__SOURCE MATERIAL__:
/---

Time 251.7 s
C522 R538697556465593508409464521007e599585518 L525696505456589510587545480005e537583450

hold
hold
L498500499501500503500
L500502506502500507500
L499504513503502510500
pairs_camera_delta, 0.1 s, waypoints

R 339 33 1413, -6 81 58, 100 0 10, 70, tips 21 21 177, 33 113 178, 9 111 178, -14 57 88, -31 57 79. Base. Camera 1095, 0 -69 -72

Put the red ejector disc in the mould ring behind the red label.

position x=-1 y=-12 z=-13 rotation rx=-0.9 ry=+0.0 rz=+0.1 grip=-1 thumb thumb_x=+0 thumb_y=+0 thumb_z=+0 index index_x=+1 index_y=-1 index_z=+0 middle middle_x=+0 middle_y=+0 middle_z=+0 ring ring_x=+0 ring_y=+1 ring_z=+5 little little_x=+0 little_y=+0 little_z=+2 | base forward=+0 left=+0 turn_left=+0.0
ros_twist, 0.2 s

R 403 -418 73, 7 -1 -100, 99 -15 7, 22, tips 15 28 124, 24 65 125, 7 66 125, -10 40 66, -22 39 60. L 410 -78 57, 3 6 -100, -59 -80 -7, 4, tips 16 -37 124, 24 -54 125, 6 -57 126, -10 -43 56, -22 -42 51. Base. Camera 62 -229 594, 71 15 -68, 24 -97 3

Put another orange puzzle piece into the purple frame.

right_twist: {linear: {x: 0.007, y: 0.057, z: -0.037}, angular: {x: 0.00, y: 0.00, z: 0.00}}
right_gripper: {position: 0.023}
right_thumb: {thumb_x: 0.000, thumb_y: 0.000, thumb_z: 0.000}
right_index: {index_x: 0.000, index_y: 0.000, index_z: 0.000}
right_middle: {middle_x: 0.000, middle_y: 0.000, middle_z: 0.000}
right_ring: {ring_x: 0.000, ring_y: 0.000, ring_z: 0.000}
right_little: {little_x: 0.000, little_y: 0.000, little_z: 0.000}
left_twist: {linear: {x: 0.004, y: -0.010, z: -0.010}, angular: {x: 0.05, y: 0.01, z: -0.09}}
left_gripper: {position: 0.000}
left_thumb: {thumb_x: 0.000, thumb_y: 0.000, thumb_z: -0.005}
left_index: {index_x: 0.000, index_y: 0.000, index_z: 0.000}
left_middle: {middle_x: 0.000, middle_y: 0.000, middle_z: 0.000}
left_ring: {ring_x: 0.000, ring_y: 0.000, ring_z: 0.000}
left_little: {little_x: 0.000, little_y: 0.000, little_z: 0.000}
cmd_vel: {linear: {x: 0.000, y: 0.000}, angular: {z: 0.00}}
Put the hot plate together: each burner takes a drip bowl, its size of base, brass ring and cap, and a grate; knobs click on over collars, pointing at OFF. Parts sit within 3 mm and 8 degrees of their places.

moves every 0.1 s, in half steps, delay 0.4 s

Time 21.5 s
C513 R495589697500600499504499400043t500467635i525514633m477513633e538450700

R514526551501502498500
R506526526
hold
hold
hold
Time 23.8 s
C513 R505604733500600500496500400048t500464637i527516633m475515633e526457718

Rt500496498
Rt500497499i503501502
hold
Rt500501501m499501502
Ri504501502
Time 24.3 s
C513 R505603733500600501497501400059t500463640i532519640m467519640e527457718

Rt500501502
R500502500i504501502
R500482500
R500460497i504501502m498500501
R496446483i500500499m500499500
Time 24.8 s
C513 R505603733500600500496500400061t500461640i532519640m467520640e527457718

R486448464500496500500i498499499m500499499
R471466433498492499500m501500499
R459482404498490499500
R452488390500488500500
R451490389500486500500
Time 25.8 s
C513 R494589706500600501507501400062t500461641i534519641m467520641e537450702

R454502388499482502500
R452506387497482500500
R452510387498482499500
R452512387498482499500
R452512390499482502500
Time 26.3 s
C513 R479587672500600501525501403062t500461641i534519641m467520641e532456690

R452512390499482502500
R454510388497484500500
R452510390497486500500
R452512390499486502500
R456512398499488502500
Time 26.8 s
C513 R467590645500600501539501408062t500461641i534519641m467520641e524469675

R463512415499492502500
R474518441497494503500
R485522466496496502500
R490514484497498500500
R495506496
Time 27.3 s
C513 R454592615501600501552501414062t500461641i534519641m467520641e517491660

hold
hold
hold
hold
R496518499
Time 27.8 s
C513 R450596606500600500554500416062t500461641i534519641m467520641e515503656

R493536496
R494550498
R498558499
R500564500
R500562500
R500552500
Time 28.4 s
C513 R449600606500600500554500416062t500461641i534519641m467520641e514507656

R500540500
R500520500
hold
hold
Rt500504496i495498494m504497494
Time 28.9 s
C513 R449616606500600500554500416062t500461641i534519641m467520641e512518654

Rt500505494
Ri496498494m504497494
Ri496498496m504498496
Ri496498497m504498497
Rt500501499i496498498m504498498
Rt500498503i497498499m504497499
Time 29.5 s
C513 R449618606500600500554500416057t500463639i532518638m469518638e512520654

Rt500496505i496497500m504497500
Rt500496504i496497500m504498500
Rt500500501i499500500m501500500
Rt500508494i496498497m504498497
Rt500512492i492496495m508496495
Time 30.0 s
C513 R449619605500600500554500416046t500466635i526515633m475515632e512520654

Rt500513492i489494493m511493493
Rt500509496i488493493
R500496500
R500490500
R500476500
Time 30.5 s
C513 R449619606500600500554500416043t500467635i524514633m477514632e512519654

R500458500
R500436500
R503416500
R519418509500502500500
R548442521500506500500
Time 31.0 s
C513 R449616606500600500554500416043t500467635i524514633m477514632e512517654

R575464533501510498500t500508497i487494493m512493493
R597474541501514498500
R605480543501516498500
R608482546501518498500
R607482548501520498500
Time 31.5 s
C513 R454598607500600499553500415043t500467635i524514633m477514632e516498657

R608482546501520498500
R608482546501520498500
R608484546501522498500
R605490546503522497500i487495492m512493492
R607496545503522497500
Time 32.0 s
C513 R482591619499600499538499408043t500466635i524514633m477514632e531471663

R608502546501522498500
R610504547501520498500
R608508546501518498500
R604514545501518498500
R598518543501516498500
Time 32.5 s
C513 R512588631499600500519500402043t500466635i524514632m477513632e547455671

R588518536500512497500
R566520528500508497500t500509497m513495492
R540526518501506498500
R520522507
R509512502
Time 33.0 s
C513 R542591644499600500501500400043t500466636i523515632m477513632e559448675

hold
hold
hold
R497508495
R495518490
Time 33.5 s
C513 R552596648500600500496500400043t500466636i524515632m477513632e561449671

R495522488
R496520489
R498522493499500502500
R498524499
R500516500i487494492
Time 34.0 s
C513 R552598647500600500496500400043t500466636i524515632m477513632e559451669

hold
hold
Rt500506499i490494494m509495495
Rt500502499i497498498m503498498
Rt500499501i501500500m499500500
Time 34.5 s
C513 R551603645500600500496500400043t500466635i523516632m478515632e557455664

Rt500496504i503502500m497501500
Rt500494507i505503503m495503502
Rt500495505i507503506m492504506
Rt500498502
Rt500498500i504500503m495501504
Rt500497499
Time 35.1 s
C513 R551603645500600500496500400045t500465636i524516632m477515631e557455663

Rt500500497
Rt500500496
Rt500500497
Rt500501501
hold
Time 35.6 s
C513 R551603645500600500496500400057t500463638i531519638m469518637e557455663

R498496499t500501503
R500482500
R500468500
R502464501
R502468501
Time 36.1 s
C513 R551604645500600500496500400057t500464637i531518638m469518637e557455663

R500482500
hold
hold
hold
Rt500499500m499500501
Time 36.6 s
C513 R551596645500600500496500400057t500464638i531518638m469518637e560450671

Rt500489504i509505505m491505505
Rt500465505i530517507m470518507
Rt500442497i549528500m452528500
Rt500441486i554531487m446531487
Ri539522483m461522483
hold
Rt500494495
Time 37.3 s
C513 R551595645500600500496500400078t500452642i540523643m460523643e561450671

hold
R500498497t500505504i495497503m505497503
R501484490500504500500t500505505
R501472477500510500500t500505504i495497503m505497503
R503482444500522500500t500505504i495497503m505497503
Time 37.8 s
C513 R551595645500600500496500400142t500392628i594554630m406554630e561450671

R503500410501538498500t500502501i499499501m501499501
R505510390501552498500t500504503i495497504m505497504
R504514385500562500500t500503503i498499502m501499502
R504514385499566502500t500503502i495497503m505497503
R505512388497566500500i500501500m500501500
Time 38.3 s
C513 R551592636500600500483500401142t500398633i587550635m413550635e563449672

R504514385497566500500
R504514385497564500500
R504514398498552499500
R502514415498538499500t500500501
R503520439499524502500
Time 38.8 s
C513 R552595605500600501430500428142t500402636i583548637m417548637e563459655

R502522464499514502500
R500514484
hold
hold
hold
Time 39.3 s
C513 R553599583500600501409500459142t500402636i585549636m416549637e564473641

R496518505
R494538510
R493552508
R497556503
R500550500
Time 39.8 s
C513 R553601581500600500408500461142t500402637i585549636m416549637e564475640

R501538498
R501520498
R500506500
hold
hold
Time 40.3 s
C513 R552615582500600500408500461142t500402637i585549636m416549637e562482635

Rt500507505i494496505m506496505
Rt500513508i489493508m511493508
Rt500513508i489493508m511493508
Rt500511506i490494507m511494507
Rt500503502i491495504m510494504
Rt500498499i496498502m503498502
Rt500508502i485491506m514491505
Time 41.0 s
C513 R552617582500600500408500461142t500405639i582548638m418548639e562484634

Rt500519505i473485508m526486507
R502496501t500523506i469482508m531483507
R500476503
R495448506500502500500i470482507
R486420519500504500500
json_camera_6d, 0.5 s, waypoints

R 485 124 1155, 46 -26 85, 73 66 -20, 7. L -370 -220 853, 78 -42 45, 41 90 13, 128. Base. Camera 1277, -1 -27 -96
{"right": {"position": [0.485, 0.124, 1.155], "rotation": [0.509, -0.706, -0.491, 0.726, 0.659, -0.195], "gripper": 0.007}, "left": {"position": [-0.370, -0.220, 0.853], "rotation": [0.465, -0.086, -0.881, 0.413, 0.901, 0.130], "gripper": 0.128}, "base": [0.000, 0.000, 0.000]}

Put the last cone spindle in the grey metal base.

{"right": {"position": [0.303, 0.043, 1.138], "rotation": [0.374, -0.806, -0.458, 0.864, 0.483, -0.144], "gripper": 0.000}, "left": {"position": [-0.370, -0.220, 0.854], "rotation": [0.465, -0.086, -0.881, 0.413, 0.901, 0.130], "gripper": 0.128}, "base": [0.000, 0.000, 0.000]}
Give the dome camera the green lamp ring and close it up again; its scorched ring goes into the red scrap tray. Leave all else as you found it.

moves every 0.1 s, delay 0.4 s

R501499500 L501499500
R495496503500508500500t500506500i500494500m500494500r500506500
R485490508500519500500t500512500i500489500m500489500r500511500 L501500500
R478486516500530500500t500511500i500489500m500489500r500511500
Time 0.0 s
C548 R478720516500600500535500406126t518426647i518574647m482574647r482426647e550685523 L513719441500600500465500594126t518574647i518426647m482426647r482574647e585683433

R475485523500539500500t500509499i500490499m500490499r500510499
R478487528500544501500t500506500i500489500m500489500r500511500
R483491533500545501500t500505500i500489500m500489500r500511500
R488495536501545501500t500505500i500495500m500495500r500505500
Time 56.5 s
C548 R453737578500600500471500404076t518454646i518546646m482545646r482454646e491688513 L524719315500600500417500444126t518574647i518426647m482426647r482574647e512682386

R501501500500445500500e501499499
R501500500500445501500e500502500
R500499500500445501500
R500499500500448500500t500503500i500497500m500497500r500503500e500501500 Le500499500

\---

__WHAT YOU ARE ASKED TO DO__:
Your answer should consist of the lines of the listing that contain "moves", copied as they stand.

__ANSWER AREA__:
moves every 0.1 s, in half steps, delay 0.4 s
moves every 0.1 s, delay 0.4 s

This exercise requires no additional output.